Senior leaders describe consistency and higher expectations as the main impact of the school’s work so far. Consistency of teaching and learning and consistency of approach across all classrooms in age appropriate manners. Behaviour has improved across the school significantly and vulnerable, disadvantaged and children with high needs are now thriving in classrooms alongside their peers. There are individual case study examples of children who might previously have been struggling who have gone onto begin to achieve greater academic outcomes than similar children previously e.g. a child in Year 5 who was previously educated in a small break-out group for half of the school day on a curriculum below age-related expectations, now works in class with peers full-time and accesses Year 5 expectations. The school is ambitious to translate this into cohort level academic outcome improvement and see this is most likely with the youngest children – those that have been part of the new culture and approach from their first days in school.

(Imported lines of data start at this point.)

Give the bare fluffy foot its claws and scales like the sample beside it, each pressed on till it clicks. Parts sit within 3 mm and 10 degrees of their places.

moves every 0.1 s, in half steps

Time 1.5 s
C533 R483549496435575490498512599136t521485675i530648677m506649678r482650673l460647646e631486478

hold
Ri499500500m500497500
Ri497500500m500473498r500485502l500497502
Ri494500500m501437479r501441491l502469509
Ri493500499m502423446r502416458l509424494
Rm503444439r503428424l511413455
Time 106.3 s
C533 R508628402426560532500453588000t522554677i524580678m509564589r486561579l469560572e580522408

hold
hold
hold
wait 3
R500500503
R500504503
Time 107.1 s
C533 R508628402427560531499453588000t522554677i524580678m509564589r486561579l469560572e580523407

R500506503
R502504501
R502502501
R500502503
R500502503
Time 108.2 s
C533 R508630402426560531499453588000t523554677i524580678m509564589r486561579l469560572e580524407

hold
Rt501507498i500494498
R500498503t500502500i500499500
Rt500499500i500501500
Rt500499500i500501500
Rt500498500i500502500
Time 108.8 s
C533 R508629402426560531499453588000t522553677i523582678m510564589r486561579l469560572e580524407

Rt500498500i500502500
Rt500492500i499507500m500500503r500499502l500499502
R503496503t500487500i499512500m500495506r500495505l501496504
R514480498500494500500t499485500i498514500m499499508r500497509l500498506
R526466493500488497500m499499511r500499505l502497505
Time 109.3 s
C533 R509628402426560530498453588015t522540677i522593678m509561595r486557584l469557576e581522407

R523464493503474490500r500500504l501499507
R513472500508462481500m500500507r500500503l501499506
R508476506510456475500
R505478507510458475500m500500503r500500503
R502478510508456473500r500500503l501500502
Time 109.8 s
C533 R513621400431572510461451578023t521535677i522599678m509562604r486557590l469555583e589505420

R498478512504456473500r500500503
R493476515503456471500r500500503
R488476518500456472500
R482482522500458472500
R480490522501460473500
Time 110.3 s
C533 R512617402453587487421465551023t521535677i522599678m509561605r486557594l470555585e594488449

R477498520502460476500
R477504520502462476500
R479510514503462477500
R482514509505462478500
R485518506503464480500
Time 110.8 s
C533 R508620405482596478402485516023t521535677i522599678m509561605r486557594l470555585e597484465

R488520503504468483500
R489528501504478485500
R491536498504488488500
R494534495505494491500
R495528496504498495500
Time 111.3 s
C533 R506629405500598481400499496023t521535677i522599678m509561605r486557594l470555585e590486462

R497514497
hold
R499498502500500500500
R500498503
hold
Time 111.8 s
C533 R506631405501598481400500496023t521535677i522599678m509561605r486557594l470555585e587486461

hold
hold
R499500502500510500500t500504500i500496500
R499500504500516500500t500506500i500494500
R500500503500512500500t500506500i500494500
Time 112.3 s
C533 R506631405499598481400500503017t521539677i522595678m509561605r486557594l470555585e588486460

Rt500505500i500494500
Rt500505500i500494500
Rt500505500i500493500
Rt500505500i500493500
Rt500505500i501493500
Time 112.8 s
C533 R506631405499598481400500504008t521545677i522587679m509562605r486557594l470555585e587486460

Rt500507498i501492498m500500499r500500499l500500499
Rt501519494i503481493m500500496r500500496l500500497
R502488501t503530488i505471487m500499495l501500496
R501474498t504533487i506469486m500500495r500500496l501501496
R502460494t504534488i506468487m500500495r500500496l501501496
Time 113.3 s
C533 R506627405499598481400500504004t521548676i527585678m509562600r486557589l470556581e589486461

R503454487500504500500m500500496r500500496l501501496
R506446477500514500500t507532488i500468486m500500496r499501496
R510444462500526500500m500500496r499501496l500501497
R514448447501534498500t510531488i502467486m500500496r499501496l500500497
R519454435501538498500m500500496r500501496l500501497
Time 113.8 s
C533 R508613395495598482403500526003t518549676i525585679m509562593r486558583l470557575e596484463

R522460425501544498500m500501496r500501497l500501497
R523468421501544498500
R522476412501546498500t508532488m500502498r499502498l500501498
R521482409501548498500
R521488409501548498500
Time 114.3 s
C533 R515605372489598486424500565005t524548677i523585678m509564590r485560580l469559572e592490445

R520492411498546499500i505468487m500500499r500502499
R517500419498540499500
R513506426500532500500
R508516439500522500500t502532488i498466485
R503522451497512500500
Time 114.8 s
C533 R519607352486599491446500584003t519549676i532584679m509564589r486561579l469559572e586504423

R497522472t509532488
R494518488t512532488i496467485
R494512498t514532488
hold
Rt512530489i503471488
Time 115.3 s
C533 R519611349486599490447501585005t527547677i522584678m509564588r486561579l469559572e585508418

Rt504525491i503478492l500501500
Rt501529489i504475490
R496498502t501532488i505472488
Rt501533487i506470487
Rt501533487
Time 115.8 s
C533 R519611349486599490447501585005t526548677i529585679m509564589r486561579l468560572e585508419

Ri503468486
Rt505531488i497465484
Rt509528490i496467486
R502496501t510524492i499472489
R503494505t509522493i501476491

The school has also been recently inspected (May 2022) and received a judgement of good’ for Leadership and Management and Behaviour and Attitudes and outstanding’ for Personal Development. Inspectors recognised that, the headteacher and senior leaders are passionate advocates for the pupils” and teachers are ambitious for all pupils, including those with SEND…pupils rise to the challenge.” The report also states that, parents and carers are overwhelmingly supportive of this inclusive school” and pupils state they are treated fairly and equally.” Summer 2022 internal data also shows that the majority of children with SEND and those Disadvantaged are making good progress from their individual starting points although the gap in attainment between them and their peers is still evident. There are also gaps in attendance between SEND and Disadvantaged children and their peers and this is key priority for the school moving forward.

Next steps


As with any improvement journey in school, it’s never complete. School leaders articulate their next steps ambitions under three broad headings:

Fine tuning and monitoring the work done to date – recognising how important sustaining change is
Greater focus at child level on the value Striving for excellence’ – developing a better understanding of what this looks like for children and what more children can do to embody this value
Broadening the scope of the work on culture so that the values begin to infiltrate into the community, beyond the school walls both now but in the future.

The team are ambitious that the school is at the heart of the community, playing a key role in supporting and enhancing life for those that it serves As the head teacher nicely summarised; When I meet a child from the school in 10 or 15 years time I want to hear from them about the ways in which our school values have helped shape their life both whilst they were here but also after they left.”